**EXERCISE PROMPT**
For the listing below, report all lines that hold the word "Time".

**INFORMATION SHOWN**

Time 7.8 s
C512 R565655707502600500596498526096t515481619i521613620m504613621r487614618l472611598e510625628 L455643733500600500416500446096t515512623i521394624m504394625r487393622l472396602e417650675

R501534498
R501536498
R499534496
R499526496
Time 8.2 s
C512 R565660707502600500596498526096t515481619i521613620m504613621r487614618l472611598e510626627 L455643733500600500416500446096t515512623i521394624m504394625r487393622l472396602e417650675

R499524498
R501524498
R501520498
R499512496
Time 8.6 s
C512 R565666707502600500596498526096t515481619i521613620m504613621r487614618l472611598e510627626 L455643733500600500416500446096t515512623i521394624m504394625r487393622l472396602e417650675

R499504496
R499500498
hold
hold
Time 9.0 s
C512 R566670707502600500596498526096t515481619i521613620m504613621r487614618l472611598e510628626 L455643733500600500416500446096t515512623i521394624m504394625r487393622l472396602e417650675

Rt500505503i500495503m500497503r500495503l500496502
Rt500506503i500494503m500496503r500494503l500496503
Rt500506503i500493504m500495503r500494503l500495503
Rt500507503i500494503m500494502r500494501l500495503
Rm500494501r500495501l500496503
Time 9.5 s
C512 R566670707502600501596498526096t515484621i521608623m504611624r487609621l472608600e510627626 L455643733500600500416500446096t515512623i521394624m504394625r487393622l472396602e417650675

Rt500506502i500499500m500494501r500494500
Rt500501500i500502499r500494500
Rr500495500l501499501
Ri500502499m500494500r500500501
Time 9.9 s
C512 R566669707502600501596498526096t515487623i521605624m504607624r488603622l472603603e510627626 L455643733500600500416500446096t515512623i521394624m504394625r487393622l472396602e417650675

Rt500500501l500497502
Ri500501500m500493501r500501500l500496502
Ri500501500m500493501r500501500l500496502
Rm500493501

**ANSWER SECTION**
Time 7.8 s
Time 8.2 s
Time 8.6 s
Time 9.0 s
Time 9.5 s
Time 9.9 s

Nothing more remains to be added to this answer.